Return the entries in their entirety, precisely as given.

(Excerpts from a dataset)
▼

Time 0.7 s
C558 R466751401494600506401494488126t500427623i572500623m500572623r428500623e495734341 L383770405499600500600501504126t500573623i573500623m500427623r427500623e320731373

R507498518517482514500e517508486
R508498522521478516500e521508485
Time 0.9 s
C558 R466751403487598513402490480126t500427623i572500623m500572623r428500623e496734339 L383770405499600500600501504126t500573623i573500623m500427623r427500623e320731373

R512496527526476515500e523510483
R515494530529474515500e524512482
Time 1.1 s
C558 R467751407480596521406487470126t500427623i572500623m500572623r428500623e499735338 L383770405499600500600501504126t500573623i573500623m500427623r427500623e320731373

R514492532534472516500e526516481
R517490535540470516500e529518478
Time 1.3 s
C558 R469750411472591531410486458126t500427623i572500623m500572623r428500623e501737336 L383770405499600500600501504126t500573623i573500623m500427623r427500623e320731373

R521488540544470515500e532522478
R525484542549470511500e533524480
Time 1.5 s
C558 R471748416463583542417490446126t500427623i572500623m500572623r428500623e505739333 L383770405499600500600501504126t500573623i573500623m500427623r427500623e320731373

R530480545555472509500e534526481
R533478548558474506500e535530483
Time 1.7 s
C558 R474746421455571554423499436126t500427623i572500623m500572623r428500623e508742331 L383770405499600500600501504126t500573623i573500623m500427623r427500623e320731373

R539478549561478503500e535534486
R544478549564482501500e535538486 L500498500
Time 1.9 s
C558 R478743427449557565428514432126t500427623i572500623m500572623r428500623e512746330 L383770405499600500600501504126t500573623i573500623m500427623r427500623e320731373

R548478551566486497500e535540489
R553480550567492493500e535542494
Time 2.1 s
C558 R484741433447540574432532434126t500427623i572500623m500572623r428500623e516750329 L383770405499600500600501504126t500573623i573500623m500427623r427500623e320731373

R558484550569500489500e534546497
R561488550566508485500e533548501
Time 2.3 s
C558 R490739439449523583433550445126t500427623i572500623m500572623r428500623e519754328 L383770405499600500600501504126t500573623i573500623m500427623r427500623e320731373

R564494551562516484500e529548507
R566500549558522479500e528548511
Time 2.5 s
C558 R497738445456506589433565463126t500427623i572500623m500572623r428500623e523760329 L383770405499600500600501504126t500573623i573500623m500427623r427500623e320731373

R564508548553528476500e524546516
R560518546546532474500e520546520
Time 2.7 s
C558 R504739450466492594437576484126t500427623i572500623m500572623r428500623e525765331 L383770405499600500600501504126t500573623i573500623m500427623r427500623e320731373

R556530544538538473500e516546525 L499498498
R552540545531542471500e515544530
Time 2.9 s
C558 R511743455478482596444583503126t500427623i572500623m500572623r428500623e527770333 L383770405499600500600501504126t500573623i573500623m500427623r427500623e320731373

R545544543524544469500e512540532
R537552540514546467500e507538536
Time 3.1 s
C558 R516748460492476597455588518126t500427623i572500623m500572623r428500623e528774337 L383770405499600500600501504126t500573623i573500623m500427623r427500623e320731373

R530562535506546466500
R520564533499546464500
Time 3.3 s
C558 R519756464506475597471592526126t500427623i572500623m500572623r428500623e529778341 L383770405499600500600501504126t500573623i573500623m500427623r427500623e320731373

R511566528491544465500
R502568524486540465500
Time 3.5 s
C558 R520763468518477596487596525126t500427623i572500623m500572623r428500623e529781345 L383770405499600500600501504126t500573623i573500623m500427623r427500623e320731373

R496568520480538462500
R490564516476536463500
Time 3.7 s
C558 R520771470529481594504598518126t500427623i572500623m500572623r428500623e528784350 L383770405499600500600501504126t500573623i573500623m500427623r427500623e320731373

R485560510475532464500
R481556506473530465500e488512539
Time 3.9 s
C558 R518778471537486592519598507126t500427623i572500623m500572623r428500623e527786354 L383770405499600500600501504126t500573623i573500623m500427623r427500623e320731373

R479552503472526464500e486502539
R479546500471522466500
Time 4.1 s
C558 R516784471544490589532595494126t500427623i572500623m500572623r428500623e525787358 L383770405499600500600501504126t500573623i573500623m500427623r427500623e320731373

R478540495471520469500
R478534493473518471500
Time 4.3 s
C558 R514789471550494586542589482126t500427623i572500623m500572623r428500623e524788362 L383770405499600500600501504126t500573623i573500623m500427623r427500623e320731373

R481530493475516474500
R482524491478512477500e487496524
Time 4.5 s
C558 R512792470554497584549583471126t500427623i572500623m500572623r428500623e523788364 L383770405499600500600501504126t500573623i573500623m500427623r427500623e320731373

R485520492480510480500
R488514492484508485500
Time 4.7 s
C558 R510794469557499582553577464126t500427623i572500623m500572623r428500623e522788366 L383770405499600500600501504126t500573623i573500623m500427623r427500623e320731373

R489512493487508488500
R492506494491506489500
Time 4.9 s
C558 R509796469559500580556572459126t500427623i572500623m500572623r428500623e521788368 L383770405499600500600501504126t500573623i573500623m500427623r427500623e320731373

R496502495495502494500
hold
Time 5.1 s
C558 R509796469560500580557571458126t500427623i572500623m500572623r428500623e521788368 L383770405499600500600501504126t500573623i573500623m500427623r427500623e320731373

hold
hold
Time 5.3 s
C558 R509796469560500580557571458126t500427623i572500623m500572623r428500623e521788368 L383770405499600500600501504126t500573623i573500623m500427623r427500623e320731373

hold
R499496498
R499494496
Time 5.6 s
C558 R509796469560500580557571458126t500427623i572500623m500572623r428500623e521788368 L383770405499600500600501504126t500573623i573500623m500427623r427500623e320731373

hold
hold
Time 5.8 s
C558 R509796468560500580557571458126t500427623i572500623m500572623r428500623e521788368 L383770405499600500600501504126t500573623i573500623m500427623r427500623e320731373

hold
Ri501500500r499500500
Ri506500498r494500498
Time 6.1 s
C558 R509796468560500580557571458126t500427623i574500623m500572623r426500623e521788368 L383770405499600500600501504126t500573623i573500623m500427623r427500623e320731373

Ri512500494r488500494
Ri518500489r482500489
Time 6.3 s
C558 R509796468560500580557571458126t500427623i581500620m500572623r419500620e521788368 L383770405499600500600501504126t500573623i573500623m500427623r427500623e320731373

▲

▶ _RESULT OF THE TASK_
Time 0.7 s
C558 R466751401494600506401494488126t500427623i572500623m500572623r428500623e495734341 L383770405499600500600501504126t500573623i573500623m500427623r427500623e320731373

R507498518517482514500e517508486
R508498522521478516500e521508485
Time 0.9 s
C558 R466751403487598513402490480126t500427623i572500623m500572623r428500623e496734339 L383770405499600500600501504126t500573623i573500623m500427623r427500623e320731373

R512496527526476515500e523510483
R515494530529474515500e524512482
Time 1.1 s
C558 R467751407480596521406487470126t500427623i572500623m500572623r428500623e499735338 L383770405499600500600501504126t500573623i573500623m500427623r427500623e320731373

R514492532534472516500e526516481
R517490535540470516500e529518478
Time 1.3 s
C558 R469750411472591531410486458126t500427623i572500623m500572623r428500623e501737336 L383770405499600500600501504126t500573623i573500623m500427623r427500623e320731373

R521488540544470515500e532522478
R525484542549470511500e533524480
Time 1.5 s
C558 R471748416463583542417490446126t500427623i572500623m500572623r428500623e505739333 L383770405499600500600501504126t500573623i573500623m500427623r427500623e320731373

R530480545555472509500e534526481
R533478548558474506500e535530483
Time 1.7 s
C558 R474746421455571554423499436126t500427623i572500623m500572623r428500623e508742331 L383770405499600500600501504126t500573623i573500623m500427623r427500623e320731373

R539478549561478503500e535534486
R544478549564482501500e535538486 L500498500
Time 1.9 s
C558 R478743427449557565428514432126t500427623i572500623m500572623r428500623e512746330 L383770405499600500600501504126t500573623i573500623m500427623r427500623e320731373

R548478551566486497500e535540489
R553480550567492493500e535542494
Time 2.1 s
C558 R484741433447540574432532434126t500427623i572500623m500572623r428500623e516750329 L383770405499600500600501504126t500573623i573500623m500427623r427500623e320731373

R558484550569500489500e534546497
R561488550566508485500e533548501
Time 2.3 s
C558 R490739439449523583433550445126t500427623i572500623m500572623r428500623e519754328 L383770405499600500600501504126t500573623i573500623m500427623r427500623e320731373

R564494551562516484500e529548507
R566500549558522479500e528548511
Time 2.5 s
C558 R497738445456506589433565463126t500427623i572500623m500572623r428500623e523760329 L383770405499600500600501504126t500573623i573500623m500427623r427500623e320731373

R564508548553528476500e524546516
R560518546546532474500e520546520
Time 2.7 s
C558 R504739450466492594437576484126t500427623i572500623m500572623r428500623e525765331 L383770405499600500600501504126t500573623i573500623m500427623r427500623e320731373

R556530544538538473500e516546525 L499498498
R552540545531542471500e515544530
Time 2.9 s
C558 R511743455478482596444583503126t500427623i572500623m500572623r428500623e527770333 L383770405499600500600501504126t500573623i573500623m500427623r427500623e320731373

R545544543524544469500e512540532
R537552540514546467500e507538536
Time 3.1 s
C558 R516748460492476597455588518126t500427623i572500623m500572623r428500623e528774337 L383770405499600500600501504126t500573623i573500623m500427623r427500623e320731373

R530562535506546466500
R520564533499546464500
Time 3.3 s
C558 R519756464506475597471592526126t500427623i572500623m500572623r428500623e529778341 L383770405499600500600501504126t500573623i573500623m500427623r427500623e320731373

R511566528491544465500
R502568524486540465500
Time 3.5 s
C558 R520763468518477596487596525126t500427623i572500623m500572623r428500623e529781345 L383770405499600500600501504126t500573623i573500623m500427623r427500623e320731373

R496568520480538462500
R490564516476536463500
Time 3.7 s
C558 R520771470529481594504598518126t500427623i572500623m500572623r428500623e528784350 L383770405499600500600501504126t500573623i573500623m500427623r427500623e320731373

R485560510475532464500
R481556506473530465500e488512539
Time 3.9 s
C558 R518778471537486592519598507126t500427623i572500623m500572623r428500623e527786354 L383770405499600500600501504126t500573623i573500623m500427623r427500623e320731373

R479552503472526464500e486502539
R479546500471522466500
Time 4.1 s
C558 R516784471544490589532595494126t500427623i572500623m500572623r428500623e525787358 L383770405499600500600501504126t500573623i573500623m500427623r427500623e320731373

R478540495471520469500
R478534493473518471500
Time 4.3 s
C558 R514789471550494586542589482126t500427623i572500623m500572623r428500623e524788362 L383770405499600500600501504126t500573623i573500623m500427623r427500623e320731373

R481530493475516474500
R482524491478512477500e487496524
Time 4.5 s
C558 R512792470554497584549583471126t500427623i572500623m500572623r428500623e523788364 L383770405499600500600501504126t500573623i573500623m500427623r427500623e320731373

R485520492480510480500
R488514492484508485500
Time 4.7 s
C558 R510794469557499582553577464126t500427623i572500623m500572623r428500623e522788366 L383770405499600500600501504126t500573623i573500623m500427623r427500623e320731373

R489512493487508488500
R492506494491506489500
Time 4.9 s
C558 R509796469559500580556572459126t500427623i572500623m500572623r428500623e521788368 L383770405499600500600501504126t500573623i573500623m500427623r427500623e320731373

R496502495495502494500
hold
Time 5.1 s
C558 R509796469560500580557571458126t500427623i572500623m500572623r428500623e521788368 L383770405499600500600501504126t500573623i573500623m500427623r427500623e320731373

hold
hold
Time 5.3 s
C558 R509796469560500580557571458126t500427623i572500623m500572623r428500623e521788368 L383770405499600500600501504126t500573623i573500623m500427623r427500623e320731373

hold
R499496498
R499494496
Time 5.6 s
C558 R509796469560500580557571458126t500427623i572500623m500572623r428500623e521788368 L383770405499600500600501504126t500573623i573500623m500427623r427500623e320731373

hold
hold
Time 5.8 s
C558 R509796468560500580557571458126t500427623i572500623m500572623r428500623e521788368 L383770405499600500600501504126t500573623i573500623m500427623r427500623e320731373

hold
Ri501500500r499500500
Ri506500498r494500498
Time 6.1 s
C558 R509796468560500580557571458126t500427623i574500623m500572623r426500623e521788368 L383770405499600500600501504126t500573623i573500623m500427623r427500623e320731373

Ri512500494r488500494
Ri518500489r482500489
Time 6.3 s
C558 R509796468560500580557571458126t500427623i581500620m500572623r419500620e521788368 L383770405499600500600501504126t500573623i573500623m500427623r427500623e320731373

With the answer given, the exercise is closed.